Когда-то Вера «обожала» каток. У неё были подаренные дедом великолепные стальные шведские коньки. Она красиво каталась, умела делать фигуры и была пленительна своим высоким ростом, тонкой талией и строгими чертами юного, серьёзного лица. Кто не знал, кто она, – принимал её за скандинавскую принцессу.

Сейчас она неохотно сходила на лёд.

– Мне, Лиля, всё это до смерти надоело.

– Подумаешь!.. В восемнадцать лет надоел каток! Ты хандришь, Вера.

– Ну правда, что интересного? Мальчишки – пажи и лицеисты облепят, приставать будут… и… Афанасий!.. Он мне стал противен.

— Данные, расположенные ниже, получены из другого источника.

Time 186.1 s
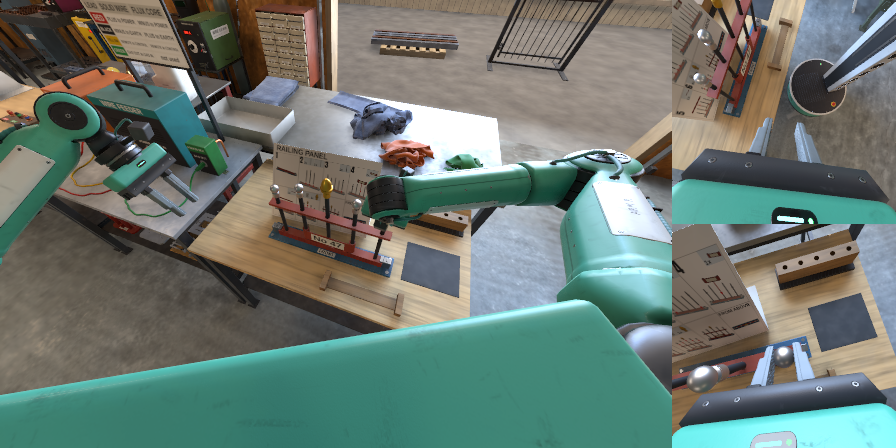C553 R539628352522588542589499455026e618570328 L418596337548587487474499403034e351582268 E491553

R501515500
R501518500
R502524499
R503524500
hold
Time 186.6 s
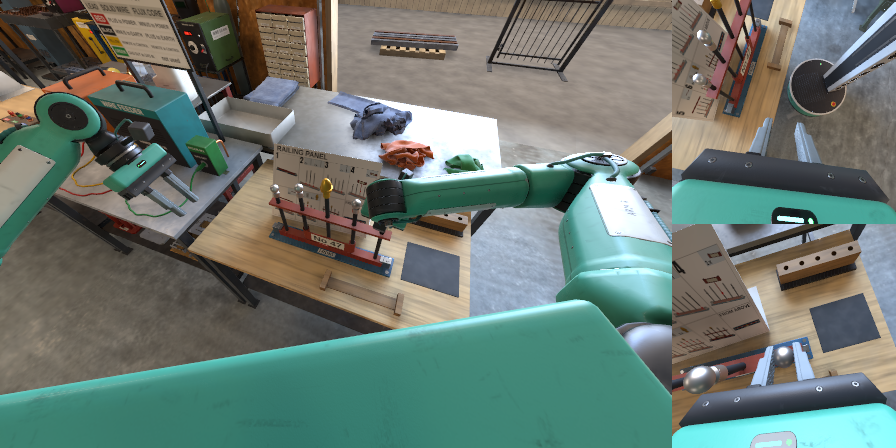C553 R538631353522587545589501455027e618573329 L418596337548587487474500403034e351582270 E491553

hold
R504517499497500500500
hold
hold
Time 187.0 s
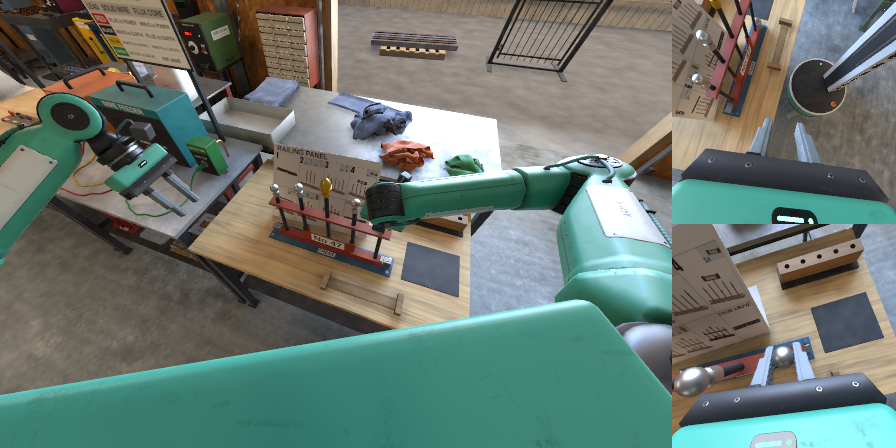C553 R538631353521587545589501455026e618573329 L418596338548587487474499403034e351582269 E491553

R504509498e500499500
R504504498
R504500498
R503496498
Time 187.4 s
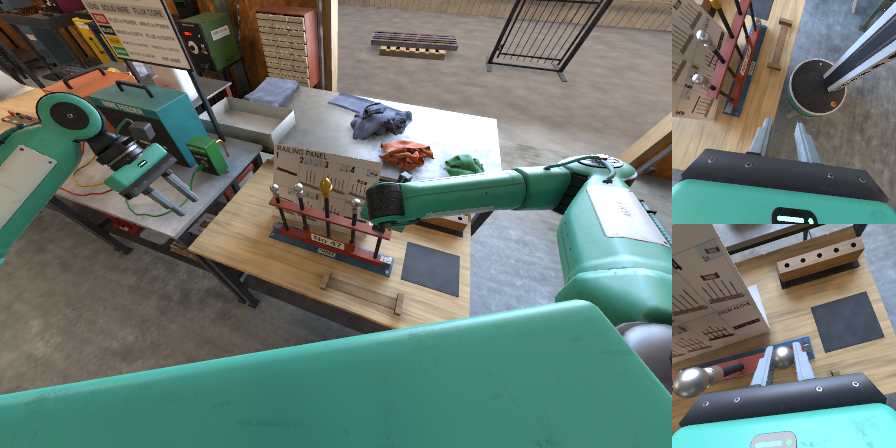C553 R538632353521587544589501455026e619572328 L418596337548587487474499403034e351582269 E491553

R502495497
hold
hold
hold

– Подумаешь!.. Афанасий… Да он – бог Таврического катка. Идём скорее. Кавалергардские трубачи играют сегодня. Возможно, будет государь император.

По катку, по аллеям сада в серебряном уборе инея бодро звучали трубы. Уже было много народа. Чинно катались офицеры, кто, заложив руки за спину, мчался широкими шагами, кто, ещё новичок, опасливо расставив руки и нагнувшись вперёд, неуверенно катился, ища точку опоры. Пажи и лицеисты мчались по двое и по трое.

Только что Вера с графиней, взявшись за руки, обежали вокруг пруда, как появился Афанасий.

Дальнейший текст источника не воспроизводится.